Sumário: I - O disposto nos artigos 100.º e 101.º, n.º 2 do Código do Notariado visa regular a publicidade das escrituras de justificação notarial, assim como os reflexos da sua impugnação no prazo de 30 dias, pelo que ocorrendo essa impugnação nesse lapso temporal, existe uma impossibilidade legal de nessa ocasião serem emitidas certidões dessa escritura para fins de registo predial.
II - O prazo de 30 dias previsto no artigo 101.º, n.º 2 do Código do Notariado ficou suspenso pelo artigo 7.º, n.º 2 e 6 da Lei n.º 1-A/2020, de 19/mar. (DR I, n.º 56), o qual veio estabelecer medidas excepcionais e temporárias de resposta à situação epidemiológica provocada pelo coronavírus SARS-CoV-2 e da doença Covid-19.
Reclamações:
Decisão Texto Integral: Recurso n.º 700/20.9T8FLG.P1
Relator: Joaquim Correia Gomes;
Adjuntos: António Paulo Vasconcelos; Filipe Caroço
Acordam na 3.ª Secção do Tribunal da Relação do Porto
I. RELATÓRIO
1. No processo n.º 700/20.9T8FLG do Juízo Local Cível C…, J2, da Comarca de Porto Este, em que são:
Recorrente/Notário: B…
Recorrida: Conservatória do Registo Civil, Predial, Comercial, Automóvel C…

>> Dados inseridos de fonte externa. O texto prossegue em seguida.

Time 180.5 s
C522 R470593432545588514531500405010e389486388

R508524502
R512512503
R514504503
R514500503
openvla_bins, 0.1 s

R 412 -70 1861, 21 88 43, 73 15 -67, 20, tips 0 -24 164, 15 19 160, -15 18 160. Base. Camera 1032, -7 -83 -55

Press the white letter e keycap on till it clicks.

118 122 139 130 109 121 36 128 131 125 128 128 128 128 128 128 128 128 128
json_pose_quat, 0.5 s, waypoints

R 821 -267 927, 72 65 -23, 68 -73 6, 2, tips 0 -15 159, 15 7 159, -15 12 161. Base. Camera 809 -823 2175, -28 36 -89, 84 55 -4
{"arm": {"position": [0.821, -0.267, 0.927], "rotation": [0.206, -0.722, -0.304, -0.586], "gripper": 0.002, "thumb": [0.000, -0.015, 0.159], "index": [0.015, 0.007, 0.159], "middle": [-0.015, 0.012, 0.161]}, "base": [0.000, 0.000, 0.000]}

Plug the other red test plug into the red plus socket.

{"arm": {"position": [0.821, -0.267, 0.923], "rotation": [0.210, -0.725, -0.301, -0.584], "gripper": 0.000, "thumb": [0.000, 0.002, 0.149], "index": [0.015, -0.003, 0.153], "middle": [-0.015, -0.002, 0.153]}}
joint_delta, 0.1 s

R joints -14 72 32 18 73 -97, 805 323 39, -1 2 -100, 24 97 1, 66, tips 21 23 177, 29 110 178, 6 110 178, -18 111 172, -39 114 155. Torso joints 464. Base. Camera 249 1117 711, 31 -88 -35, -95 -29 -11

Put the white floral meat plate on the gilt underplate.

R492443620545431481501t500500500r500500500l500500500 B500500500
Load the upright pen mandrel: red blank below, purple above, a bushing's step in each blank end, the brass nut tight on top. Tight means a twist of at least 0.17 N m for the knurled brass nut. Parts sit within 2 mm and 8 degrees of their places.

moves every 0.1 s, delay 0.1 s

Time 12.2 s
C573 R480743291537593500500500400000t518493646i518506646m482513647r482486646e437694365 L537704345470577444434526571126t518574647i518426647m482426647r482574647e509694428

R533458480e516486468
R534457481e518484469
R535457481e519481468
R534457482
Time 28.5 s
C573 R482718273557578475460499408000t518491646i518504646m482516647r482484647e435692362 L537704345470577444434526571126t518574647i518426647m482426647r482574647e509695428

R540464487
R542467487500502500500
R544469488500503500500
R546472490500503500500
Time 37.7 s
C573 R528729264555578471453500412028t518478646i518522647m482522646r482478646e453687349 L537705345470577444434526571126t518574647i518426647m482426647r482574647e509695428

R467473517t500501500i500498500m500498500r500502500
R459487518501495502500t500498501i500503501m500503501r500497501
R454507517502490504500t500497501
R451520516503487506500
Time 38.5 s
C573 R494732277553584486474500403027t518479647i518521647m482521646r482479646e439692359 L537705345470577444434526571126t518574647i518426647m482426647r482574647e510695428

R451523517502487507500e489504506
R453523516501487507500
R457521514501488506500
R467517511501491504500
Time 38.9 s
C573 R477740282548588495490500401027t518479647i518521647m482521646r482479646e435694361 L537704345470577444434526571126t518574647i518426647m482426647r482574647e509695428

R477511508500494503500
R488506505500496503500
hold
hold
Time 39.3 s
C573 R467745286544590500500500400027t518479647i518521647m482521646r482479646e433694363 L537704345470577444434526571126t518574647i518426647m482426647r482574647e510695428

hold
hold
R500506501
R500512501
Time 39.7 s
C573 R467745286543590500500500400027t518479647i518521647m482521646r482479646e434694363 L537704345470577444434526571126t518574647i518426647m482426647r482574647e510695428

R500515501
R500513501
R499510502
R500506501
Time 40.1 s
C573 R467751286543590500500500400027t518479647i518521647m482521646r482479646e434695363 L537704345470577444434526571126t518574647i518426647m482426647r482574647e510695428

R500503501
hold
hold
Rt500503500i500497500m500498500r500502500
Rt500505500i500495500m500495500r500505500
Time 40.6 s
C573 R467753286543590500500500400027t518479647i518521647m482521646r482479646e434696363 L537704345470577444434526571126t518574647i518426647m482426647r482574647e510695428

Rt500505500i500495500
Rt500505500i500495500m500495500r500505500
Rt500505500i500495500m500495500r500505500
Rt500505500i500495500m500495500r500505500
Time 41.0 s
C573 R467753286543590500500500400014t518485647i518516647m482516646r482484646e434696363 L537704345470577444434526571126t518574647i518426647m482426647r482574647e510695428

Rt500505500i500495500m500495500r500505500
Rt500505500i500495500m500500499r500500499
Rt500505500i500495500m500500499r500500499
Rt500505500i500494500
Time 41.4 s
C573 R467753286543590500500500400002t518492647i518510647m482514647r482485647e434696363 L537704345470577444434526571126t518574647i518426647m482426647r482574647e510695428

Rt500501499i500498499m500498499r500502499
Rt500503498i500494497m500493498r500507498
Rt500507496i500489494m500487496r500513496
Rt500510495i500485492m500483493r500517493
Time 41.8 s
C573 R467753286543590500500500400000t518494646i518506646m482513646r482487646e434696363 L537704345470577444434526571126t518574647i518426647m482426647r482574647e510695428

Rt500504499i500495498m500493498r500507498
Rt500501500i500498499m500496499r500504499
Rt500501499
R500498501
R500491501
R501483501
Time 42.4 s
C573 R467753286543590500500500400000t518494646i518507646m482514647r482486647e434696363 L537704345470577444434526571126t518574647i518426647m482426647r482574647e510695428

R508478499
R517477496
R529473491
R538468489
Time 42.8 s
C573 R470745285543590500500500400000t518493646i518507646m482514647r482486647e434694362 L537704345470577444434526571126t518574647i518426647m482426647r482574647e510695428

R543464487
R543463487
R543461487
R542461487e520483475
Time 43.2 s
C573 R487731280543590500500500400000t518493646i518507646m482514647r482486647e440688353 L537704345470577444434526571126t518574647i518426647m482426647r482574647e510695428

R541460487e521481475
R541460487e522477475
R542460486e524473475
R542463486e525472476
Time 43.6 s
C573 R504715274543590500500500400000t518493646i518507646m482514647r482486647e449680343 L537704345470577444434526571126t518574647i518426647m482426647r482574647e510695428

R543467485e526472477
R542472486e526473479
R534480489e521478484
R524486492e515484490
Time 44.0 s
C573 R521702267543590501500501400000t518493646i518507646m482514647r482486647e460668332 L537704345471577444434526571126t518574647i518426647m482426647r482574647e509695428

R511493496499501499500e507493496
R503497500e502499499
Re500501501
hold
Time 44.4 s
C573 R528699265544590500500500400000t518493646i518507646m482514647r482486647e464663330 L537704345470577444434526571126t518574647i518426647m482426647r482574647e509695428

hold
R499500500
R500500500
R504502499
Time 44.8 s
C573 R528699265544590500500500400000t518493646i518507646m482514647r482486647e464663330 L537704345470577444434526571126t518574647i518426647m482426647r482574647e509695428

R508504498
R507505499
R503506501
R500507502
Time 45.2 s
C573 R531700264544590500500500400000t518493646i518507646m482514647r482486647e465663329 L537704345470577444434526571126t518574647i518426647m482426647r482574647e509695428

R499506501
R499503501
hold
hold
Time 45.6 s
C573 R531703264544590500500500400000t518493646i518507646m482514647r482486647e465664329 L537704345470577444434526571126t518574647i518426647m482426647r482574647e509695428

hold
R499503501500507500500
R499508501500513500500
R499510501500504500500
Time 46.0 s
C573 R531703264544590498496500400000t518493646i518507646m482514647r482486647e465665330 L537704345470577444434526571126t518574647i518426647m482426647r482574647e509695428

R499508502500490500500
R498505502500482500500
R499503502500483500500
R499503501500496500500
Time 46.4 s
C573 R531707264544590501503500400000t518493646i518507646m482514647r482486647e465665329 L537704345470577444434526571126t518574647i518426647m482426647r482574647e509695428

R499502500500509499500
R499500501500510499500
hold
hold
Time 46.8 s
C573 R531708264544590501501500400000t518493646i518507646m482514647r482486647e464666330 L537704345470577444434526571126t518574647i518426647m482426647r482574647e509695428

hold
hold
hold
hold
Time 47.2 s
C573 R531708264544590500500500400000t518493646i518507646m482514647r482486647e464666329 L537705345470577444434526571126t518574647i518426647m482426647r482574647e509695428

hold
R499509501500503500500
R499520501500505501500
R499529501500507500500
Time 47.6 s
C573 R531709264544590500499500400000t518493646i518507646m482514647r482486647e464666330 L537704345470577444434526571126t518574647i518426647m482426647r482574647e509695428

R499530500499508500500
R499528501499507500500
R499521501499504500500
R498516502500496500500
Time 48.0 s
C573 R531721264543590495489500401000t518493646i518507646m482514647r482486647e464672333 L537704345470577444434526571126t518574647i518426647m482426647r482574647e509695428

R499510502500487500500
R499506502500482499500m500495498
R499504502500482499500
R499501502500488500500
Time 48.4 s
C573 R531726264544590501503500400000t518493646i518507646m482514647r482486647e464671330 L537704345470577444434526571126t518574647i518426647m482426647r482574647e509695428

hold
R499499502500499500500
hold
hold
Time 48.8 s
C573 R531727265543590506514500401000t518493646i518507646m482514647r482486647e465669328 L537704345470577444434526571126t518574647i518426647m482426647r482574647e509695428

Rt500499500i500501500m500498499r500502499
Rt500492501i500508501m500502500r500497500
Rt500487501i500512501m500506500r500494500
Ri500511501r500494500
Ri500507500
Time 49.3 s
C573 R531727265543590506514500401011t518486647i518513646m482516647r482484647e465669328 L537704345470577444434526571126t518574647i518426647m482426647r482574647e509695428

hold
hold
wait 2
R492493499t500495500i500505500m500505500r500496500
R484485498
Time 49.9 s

foi proferida sentença em 26/set./2020 julgando improcedente a impugnação do despacho de qualificação do registo provisório por dúvidas proferido pela Sra. Conservadora da Conservatória do Registo Predial C… a 23 de Junho de 2020 e, em consequência, manteve o mesmo nos seus precisos termos.
1.1. Por despacho de qualificação proferido em 23/jun./2020 pela Senhora Conservadora foi decidido lavrar como provisório por dúvidas o título apresentado a registo de uma escritura de justificação outorgada no dia de 27/nov./2019.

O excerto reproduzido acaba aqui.